For solving the chosen problem, this time we would move one step forward and express the decimal equivalent of profit or loss percentages as fractions.

In dealing with this form of expressions of percentage profit and loss, we should be clear about fraction equivalence of percentages as well as interpretations of sale price to cost price relations in terms of profit or loss.

Let us clarify with **examples**.

If sale price $\text{SP}=\displaystyle\frac{4}{5}\text{CP}$,

- First, we would be able to immediately identify that it is a loss situation as sale price is less than the cost price, and,
- Second, we would know that the loss amount is 20% as shortfall of sale price from cost price is one portion out of 5 portions of cost price. This is use of fraction concepts, portion concepts as well as percentage concepts.

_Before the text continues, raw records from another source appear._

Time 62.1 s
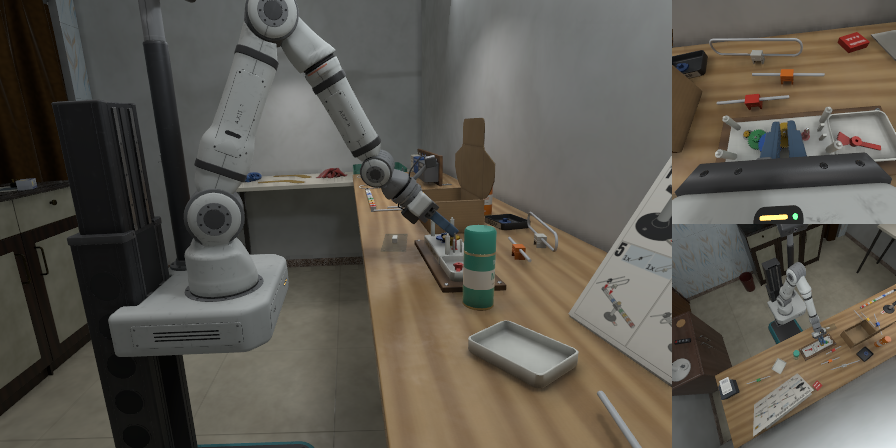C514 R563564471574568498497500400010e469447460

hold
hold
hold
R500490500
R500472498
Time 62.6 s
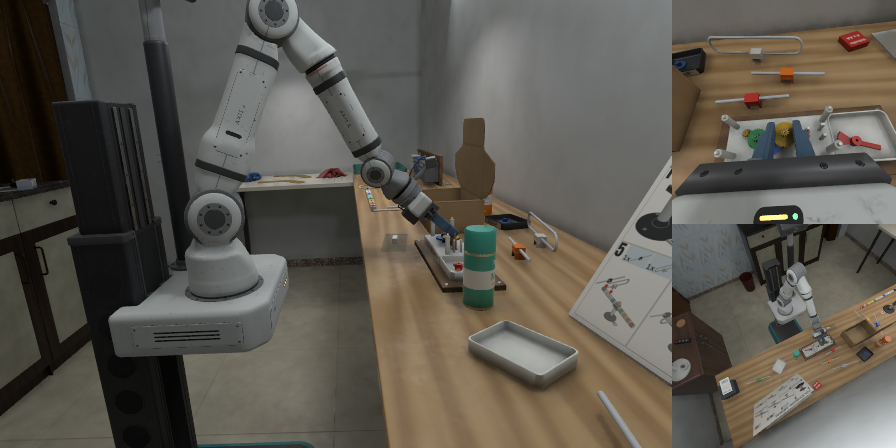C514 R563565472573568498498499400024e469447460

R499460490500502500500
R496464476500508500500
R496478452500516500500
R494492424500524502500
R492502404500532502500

Similarly, if sale price $\text{SP}=\displaystyle\frac{5}{4}\text{CP}$, we would know,

- First, it is a profit situation as sale price is more than the cost price, and,
- Second, profit is 25% as sale price is more than the cost price by 1 portion out of 4 portions of cost price.

Remember, percentage profit or loss is invariably on cost price.

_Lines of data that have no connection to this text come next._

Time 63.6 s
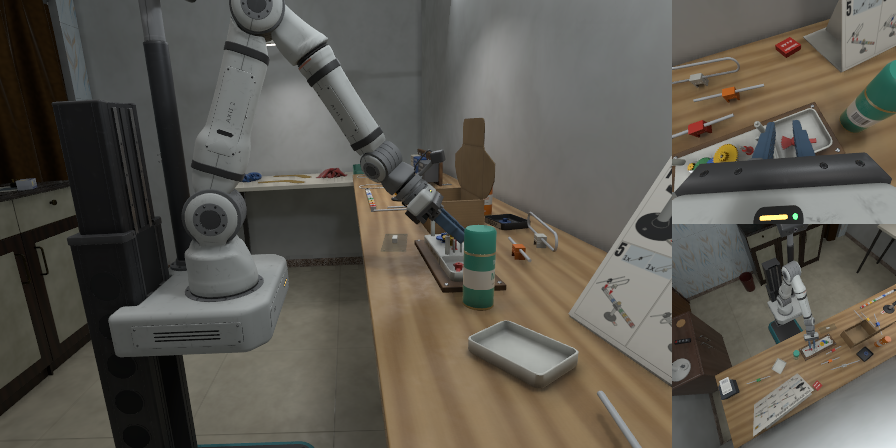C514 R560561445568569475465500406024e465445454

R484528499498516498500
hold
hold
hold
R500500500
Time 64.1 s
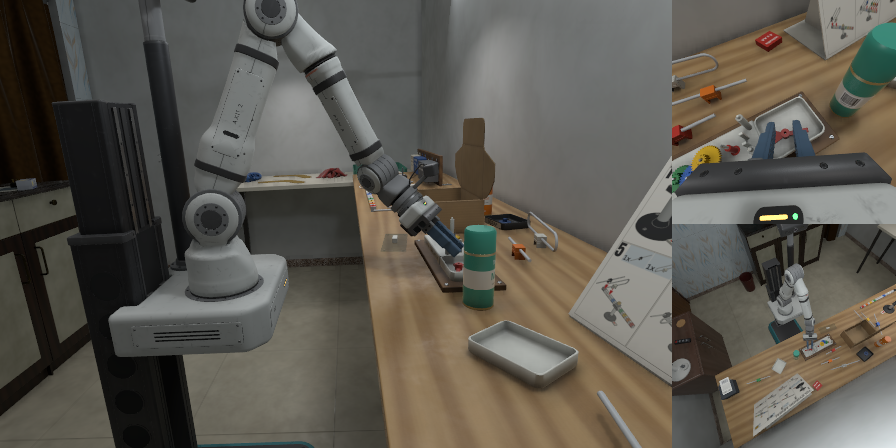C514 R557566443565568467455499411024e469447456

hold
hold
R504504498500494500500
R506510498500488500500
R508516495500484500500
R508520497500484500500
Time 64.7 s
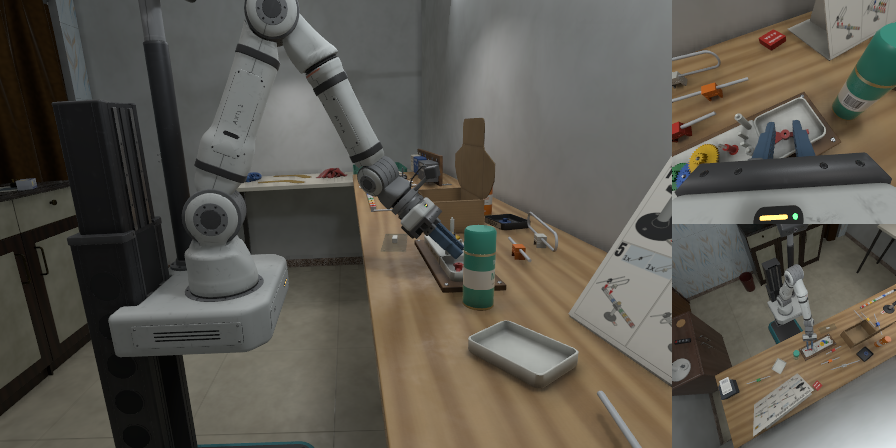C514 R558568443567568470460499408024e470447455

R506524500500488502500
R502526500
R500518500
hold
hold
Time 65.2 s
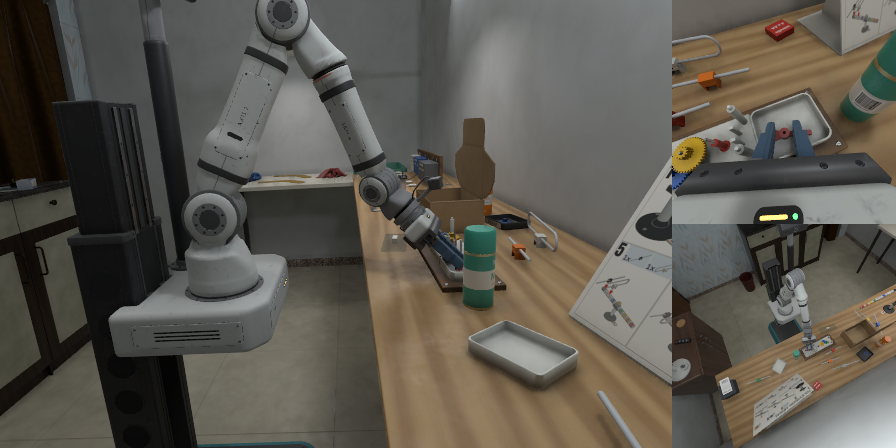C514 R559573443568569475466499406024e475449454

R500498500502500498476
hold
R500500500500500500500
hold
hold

In this session, we will solve the chosen problem using these concepts and also mathematical reasoning. Two approaches to solution will be presented, both in a few steps and wholly in mind.

### Chosen Problem

A man sells two articles for Rs.4000 each with no loss or no gain in the two transactions taken together. If one is sold at a gain of 25%, the other is sold at a loss of,

- $25$%
- $20$%
- $16\frac{2}{3}$%
- $18\frac{2}{9}$%

**Problem Solution 1: Mathematical reasoning based on Abstraction, Rich percentage technique and Compensation principle**

In the first case, let us assume the cost price to be Rs.100 so that at 25% profit the sale price is Rs. 125. As sale prices are same on two occasions, the total sale price would be Rs.250 in two transactions.

As no loss or no gain happens taking the two transactions together, the total cost price must also be Rs. 250 with average of Rs. 125.

In the first case, the cost price is less than the sale price by Rs. 25 and so in the second case, the cost price must be more than the sale price of Rs. 125 by Rs. 25, that is, Rs. 150 to compensate for the shortfall.

What is the loss percent in this second case then?

It would simply be loss of Rs.25 as a percent of cost price of Rs.150.

It is then,

$\displaystyle\frac{25}{150}=\frac{1}{6}=16\frac{2}{3}$%.

Here we have not used the given sale price or calculated any of the cost prices because main computation being on percentages or ratios, the actual figures cancelled out and did not need to be considered. This we call **abstraction of the prices**.

This is the reason why we could choose a very convenient figure of Rs. 100 as the first cost price.

Conveniently choosing the figure of 100 as the starting value of the percentage reference variable, in this case the cost price, simplifies and speeds up solution in any such arithmetic problem where percentage increase or decrease of the reference variable takes place.

This is **Rich percentage technique**.

The solution could be reached very fast and wholly in mind, but one must have clarity on the concepts.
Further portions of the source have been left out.